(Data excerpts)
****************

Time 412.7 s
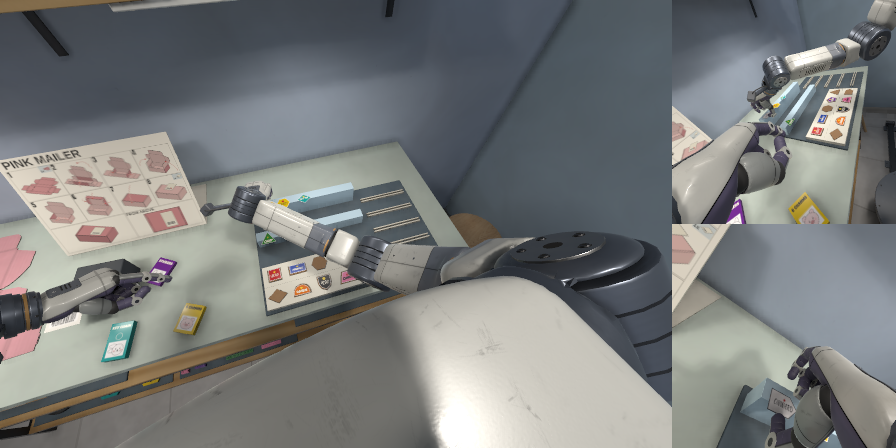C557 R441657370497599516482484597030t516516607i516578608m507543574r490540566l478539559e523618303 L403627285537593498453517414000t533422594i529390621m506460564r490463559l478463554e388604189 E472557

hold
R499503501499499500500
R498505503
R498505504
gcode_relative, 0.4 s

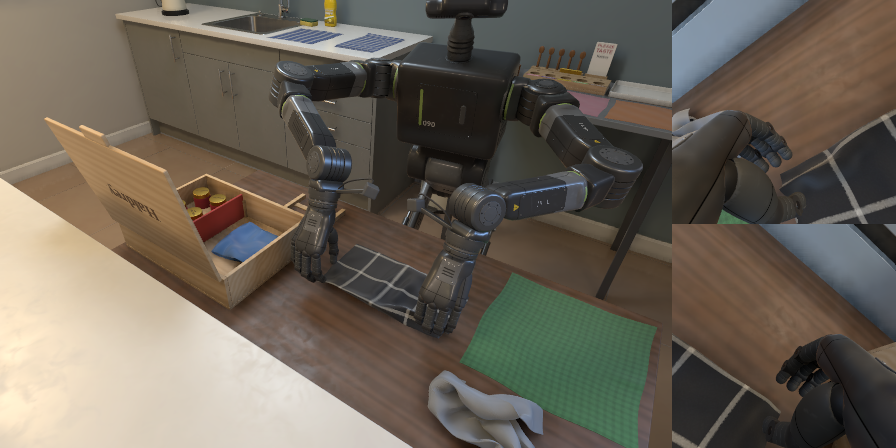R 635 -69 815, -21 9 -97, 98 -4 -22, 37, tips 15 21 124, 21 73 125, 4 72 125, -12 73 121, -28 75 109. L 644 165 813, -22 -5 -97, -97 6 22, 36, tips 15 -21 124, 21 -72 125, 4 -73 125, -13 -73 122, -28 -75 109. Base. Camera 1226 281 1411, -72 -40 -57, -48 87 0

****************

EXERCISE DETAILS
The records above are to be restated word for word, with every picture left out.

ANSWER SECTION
Time 412.7 s
C557 R441657370497599516482484597030t516516607i516578608m507543574r490540566l478539559e523618303 L403627285537593498453517414000t533422594i529390621m506460564r490463559l478463554e388604189 E472557

hold
R499503501499499500500
R498505503
R498505504
gcode_relative, 0.4 s

R 635 -69 815, -21 9 -97, 98 -4 -22, 37, tips 15 21 124, 21 73 125, 4 72 125, -12 73 121, -28 75 109. L 644 165 813, -22 -5 -97, -97 6 22, 36, tips 15 -21 124, 21 -72 125, 4 -73 125, -13 -73 122, -28 -75 109. Base. Camera 1226 281 1411, -72 -40 -57, -48 87 0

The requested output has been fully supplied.